HTB Academy: Active Directory Enumeration and Attacks - LLMNR Poisoning Linux & Windows Lab

Introduction

This tutorial will guide you through the process of performing LLMNR and NBT-NS poisoning attacks using both Linux and Windows environments. We will cover how to capture user hashes, crack them using Hashcat, and provide practical advice for each step, ensuring you have a clear understanding of the procedures involved.

Chapter 1: Windows Lab

Step 1: Establish Remote Desktop Connection

• Use the provided credentials to connect to the target machine via Remote Desktop.
• Note that you may experience connectivity issues; be prepared to reset the connection if needed.

Step 2: Launch PowerShell

• Once connected, open PowerShell as an Administrator to gain full privileges.

Step 3: Run the Inve Tool

• Navigate to the directory where the Inve tool is located. Typically, this is in C:\tools.

• Execute the Inve tool to start capturing hashes.

  .\inve.exe
  

Step 4: Monitor Captured Data

• Let the tool run for a while to capture user hashes. You can interrupt it with the Escape key to issue commands.

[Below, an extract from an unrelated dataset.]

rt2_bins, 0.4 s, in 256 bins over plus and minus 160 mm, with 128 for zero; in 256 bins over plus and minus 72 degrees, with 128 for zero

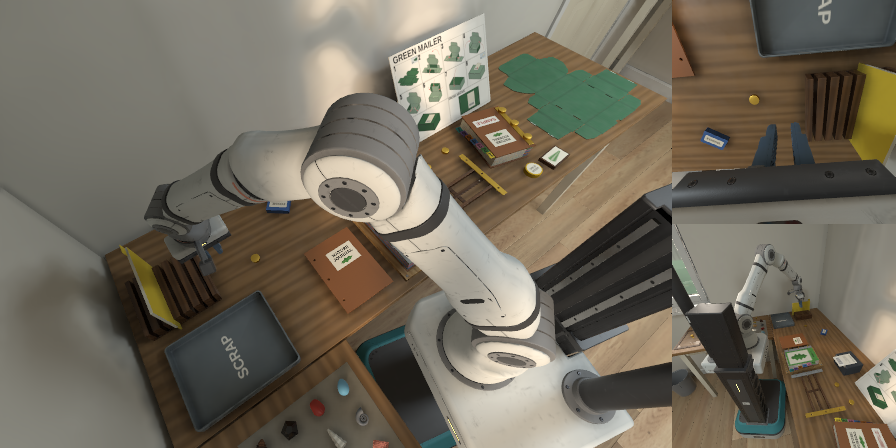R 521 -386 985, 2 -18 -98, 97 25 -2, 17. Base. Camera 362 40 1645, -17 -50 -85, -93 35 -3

• To check captured usernames, run the following command:

  get ntlmv2 unique
  

Step 5: Stop the Tool

• Once you have captured the necessary hashes, type stop to halt the Inve tool.

Step 6: Extract User Hash

• Locate the hash for the target user (e.g., SVC user). If you missed it scrolling by, use the command from Step 4 to retrieve it.

Step 7: Save the Hash

• Copy the hash into a text file on your drive for later use.

Step 8: Crack the Hash with Hashcat

• Open a new terminal tab and run Hashcat with the saved hash. Use the following command structure:

  hashcat -m 5600 -a 0 <path_to_hash_file> <path_to_rockyou_wordlist>
  

Step 9: View Cracked Password

• After a brief processing time, you should see the clear text password for the user in the results.

Step 10: Save Other Hashes

• For thoroughness, store all captured hashes for potential future use.

Chapter 2: Linux Lab

Step 1: SSH to the Target

• Use SSH to connect to your target machine using the provided credentials.

Step 2: Identify Network Adapter

• Confirm the network adapter you will use, such as ens224.

Step 3: Run Responder

• Launch Responder with root privileges to begin capturing hashes.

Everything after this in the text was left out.